Получив письмо Н. Н., я обратился к главному редактору “Время и мы” с протестом, а копию отправил Н. Н. Желанных последствий это не имело. Редактор, журналист советской школы, на мое письмо не ответил вообще, как я того и ожидал, а Яновский, когда выпустил свои мемуары книгой, то из коммерческих игр сделал покер, а сплетню о Сорренто описал как “слух”, а не как достоверный факт. Теперь эту клевету, к сожалению, повторяет новое поколение историков литературы.

Но и это не беда. Посмертная хула — часть трагического в истории, она лучше, чем канонизация недостойных. Утешая страшно огорченную Н. Н., я написал ей: “Иногда мне кажется, что мы унижаем память великих людей, когда защищаем их как людей от клеветы”. Но и сам я иногда должен был защищать жертв истории от ярости Н. Н.

После нашей встречи летом 1987 г. в Вермонте Н. Н. прислала нам второе издание “Курсива” — “на память о встречах, на память о согласиях наших и несогласиях, на память об общей нашей любви к Одному и Тому же”. В этих прописных буквах я вижу что-то нехарактерное для прежней Берберовой, но ставить точки над “i” не стану.

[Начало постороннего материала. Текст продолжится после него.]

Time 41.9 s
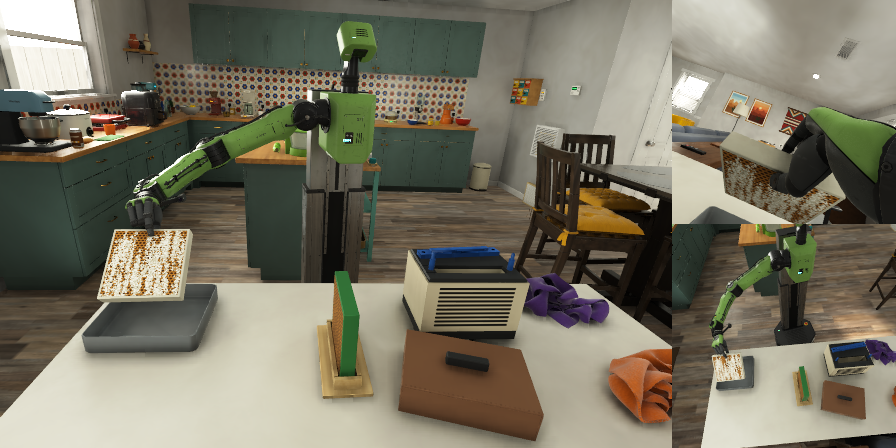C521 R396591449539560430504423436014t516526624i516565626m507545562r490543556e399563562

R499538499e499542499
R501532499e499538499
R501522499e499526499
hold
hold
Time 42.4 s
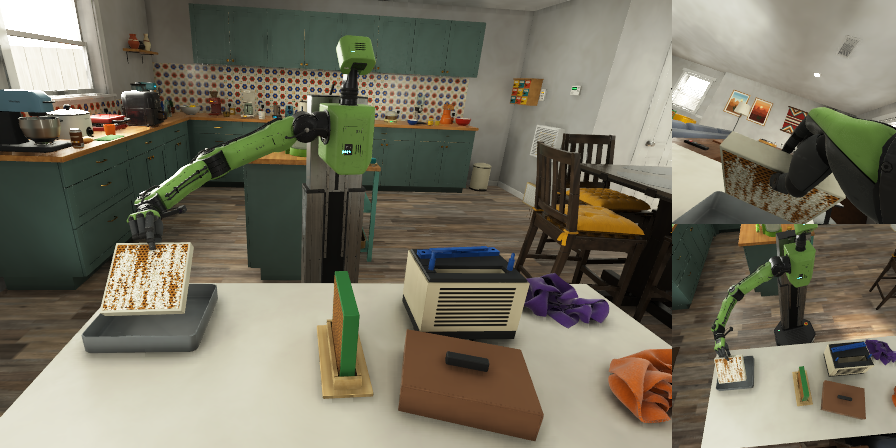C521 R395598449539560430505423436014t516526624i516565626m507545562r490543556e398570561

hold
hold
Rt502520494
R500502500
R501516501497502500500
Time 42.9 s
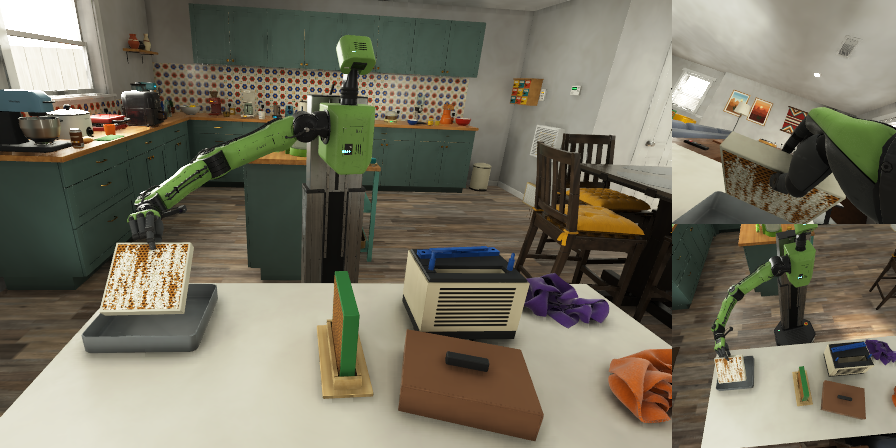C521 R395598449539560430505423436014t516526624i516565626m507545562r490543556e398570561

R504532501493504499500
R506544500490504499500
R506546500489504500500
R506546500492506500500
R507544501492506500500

Я помню, в чем заключались наши “несогласия” тем летом, когда Н. Н. приехала в русскую летнюю школу в Миддлбери получать степень почетного доктора. Там царила тогда странная атмосфера. Студентка из старой эмигрантской семьи, приехавшая из Парижа, перестала ходить на мои лекции, узнав, что я еврей, и очень негодовала, что ее не предупредили заранее о еврейском засилье и что ее ввела в заблуждение моя фамилия (другой еврей, преподававший русскую литературу, был покойный Е. Г. Эткинд).

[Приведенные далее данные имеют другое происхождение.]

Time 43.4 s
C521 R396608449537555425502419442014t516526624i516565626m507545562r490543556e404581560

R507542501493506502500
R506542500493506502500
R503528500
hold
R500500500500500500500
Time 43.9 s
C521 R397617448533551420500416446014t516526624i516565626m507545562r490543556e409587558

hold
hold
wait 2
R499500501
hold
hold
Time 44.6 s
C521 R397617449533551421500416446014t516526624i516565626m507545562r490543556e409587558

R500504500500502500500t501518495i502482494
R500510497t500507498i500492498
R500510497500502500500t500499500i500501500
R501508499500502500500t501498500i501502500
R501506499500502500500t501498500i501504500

Н. Н. была окружена восторженными молодыми людьми, которые все расспрашивали ее о Ходасевиче. Я не удержался и напомнил ей наш давний разговор в “Stagecoach”. ‘Теперь вы согласны, что Ходасевич был великий поэт?” Она опустила глаза и ответила: “Еще бы не помнить. Вы были правы. Его день пришел”. Но отыгралась, когда я сказал ей, что разбираю с аспирантами ее “Лирическую поэму”. “Прикажете вас благодарить? — Благодарить должен я вас, а вот как она была связана с «Соррентинскими фотографиями»?” — Они написаны одновременно, моя поэма даже раньше”.

С поэтами филологу не надо говорить об их стихах, это не этично, да и все равно правды не скажут.

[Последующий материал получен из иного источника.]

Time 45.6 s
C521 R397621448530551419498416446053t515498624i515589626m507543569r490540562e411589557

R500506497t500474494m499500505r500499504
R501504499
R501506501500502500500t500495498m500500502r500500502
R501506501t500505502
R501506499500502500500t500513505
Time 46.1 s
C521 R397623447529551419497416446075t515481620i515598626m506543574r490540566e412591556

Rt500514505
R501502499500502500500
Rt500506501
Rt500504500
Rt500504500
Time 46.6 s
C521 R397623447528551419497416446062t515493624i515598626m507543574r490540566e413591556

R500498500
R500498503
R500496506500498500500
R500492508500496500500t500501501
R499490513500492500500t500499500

Была эпоха возобновленных исторических дискуссий, а она не могла жить без политики, и разговор, не в первый раз, зашел у нас с ней о расстрелянном императоре. “Ходынка, Цусима, девятое января, 14-й год, и все-таки никто не заслужил той смерти, которой умер он, с сыном на руках! — Он заслужил! Он заслужил свою смерть! Десять таких смертей!” Никогда не встречал я человека, который бы одновременно так ненавидел Романовых, презирал русскую аристократию, какой она стала к концу XIX века, и боялся русских революционеров и масонов. Масоны были ее манией, она серьезно считала, что если бы не масонская клятва союзникам, то Россию можно было бы спасти, может быть, еще и летом 1917 года.